The Byzantine successes led the Goths to turn against their king, who was soon deposed and later killed. The newly crowned king, Vitiges, started to galvanize the Goths and create a large army to fight the Byzantines. Before marching against Rome, Vitiges sent an army under Asinarius and Uligisalus to recover Dalmatia. He sent with them a large number of warships, presumably the royal fleet of Ravenna, with the intention of blockading and besieging the city from the seaside.

Asinarius went to raise the Suevi and other local tribes in the region of Pannonia. However, Uligisalus advanced alone into Liburnia, where he was defeated by Constantinianus at the Battle of Scardon. Uligisalus retreated to the city of Burnus to await the arrival of Asinarius. When Constantinianus learned that Asinarius was approaching with a large force, he realized that he did not have sufficient troops against the combined Gothic army. He withdrew his troops, including those from nearby outposts, into Salona and reinforced its fortifications for siege, including digging a moat around the circuit wall.

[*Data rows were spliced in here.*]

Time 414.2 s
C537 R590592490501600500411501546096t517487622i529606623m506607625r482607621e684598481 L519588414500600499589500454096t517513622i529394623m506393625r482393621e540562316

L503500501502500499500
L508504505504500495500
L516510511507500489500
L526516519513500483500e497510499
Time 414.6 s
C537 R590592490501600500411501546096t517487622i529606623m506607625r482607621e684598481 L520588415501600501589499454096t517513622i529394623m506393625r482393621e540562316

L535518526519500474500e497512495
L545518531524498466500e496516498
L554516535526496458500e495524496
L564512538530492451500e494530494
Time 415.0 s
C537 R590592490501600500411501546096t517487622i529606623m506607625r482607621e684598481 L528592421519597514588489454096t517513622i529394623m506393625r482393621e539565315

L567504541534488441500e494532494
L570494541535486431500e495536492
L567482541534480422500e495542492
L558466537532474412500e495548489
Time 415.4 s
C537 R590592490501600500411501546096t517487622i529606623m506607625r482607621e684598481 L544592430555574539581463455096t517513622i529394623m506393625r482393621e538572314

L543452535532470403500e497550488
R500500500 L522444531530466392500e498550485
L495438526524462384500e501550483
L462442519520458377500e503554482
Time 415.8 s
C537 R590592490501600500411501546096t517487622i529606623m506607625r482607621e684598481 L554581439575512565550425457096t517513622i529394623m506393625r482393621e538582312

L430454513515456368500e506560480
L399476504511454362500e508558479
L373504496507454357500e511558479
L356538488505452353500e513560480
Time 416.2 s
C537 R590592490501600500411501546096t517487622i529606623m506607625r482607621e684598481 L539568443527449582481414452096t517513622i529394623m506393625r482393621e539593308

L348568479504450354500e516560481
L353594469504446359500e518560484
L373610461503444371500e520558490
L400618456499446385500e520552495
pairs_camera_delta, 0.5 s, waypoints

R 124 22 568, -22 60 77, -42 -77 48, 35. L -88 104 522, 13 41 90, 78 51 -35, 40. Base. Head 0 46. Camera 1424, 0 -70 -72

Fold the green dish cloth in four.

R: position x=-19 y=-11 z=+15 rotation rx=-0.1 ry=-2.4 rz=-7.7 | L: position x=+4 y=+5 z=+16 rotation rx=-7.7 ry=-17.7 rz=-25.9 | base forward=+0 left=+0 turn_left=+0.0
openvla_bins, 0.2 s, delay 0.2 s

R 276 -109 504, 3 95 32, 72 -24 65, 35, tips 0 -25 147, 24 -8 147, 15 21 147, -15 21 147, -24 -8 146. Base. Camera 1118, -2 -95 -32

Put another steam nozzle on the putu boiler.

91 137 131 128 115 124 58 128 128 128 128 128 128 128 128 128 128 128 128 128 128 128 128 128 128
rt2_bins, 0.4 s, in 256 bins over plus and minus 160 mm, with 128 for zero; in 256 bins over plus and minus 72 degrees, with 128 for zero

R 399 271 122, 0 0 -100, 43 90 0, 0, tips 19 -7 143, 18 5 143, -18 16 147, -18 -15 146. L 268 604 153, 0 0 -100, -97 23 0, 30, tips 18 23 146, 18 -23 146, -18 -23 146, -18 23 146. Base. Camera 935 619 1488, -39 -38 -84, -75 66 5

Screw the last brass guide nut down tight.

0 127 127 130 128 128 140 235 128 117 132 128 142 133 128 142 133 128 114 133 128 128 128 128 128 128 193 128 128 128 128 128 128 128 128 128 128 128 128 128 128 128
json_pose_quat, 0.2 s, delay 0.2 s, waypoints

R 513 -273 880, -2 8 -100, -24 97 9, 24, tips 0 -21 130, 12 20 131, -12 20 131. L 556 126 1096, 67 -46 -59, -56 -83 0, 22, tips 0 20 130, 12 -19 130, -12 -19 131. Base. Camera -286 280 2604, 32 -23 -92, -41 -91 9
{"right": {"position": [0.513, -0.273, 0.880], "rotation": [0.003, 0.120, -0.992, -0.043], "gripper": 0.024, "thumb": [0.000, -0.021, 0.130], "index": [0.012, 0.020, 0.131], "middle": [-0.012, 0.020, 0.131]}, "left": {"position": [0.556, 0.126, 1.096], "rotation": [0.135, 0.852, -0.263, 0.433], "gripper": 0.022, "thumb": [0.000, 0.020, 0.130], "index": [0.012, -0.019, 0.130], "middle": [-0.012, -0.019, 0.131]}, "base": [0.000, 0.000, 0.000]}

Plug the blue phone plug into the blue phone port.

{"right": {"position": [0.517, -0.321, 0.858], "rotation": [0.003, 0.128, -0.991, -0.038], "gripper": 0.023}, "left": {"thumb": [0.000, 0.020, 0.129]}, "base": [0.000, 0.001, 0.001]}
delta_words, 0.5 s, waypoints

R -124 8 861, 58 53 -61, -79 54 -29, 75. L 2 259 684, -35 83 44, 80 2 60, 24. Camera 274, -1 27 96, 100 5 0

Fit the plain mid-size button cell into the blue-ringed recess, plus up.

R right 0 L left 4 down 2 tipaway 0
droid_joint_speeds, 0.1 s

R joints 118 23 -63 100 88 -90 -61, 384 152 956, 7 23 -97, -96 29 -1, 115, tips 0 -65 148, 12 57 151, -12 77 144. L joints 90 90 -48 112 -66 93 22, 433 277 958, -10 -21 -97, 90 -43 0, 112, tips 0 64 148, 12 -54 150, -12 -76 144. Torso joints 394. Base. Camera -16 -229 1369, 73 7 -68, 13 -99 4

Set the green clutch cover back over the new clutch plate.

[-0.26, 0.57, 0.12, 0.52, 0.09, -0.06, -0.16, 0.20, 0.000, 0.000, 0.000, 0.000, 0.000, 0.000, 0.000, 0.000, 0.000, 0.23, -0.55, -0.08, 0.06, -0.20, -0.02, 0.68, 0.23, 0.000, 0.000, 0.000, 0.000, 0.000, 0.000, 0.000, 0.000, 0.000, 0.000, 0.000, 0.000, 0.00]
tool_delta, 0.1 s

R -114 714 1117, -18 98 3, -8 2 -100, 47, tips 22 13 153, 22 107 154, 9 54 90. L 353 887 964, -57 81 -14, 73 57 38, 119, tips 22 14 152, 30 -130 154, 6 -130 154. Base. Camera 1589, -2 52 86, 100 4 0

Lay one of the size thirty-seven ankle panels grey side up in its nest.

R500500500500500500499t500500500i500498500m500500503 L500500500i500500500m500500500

Asinarius arrived at Burnus with numerous tribes; the commanders united their forces and advanced to besiege Salona. Upon arrival in February 537, they dug a ditch and built a stockade around the city, while the Gothic fleet blockaded the harbor, completing the encirclement. After a while, the Byzantines attempted a sortie with their fleet and defeated the Goths at sea by sinking and capturing many of those ships. Despite this loss, the Goths did not immediately lift the siege. Although contemporary historian Procopius does not describe the siege's end, Constantinianus's defense succeeded, because the blockade became impossible after the naval defeat. The siege probably ended in the summer of 537. Constantinianus remained in Dalmatia until 540.

=== Administration of Italy and Gothic resurgence ===

Main army movements during the second phase of the Gothic War

In 540, Belisarius succeeded in capturing Ravenna, the capital of the Ostrogothic kingdom, effectively recovering all the territories of the Italian Peninsula south of the Po River. Belisarius was then recalled to Constantinople taking Ravenna's treasury and Vitigis as prisoner, as he was needed to take command of the eastern borders against the Persians for the upcoming Lazic War (541–562). Justinian replaced Belisarius with Constantinianus along with Bessas and John the Sanguinary with equal authority. However, Constantinianus did not have either the authority or the willingness to assert his command as being more senior than the other two.

The rivalry and corruption between the three commanders led to indiscipline and plundering of the Italian countryside. Moreover, Justinian's harsh tax audit to recover alleged Gothic-era arrears, combined with reduced rewards for wounded and distinguished soldiers, further alienated troops and civilians, collapsing morale and eroding Italian loyalty.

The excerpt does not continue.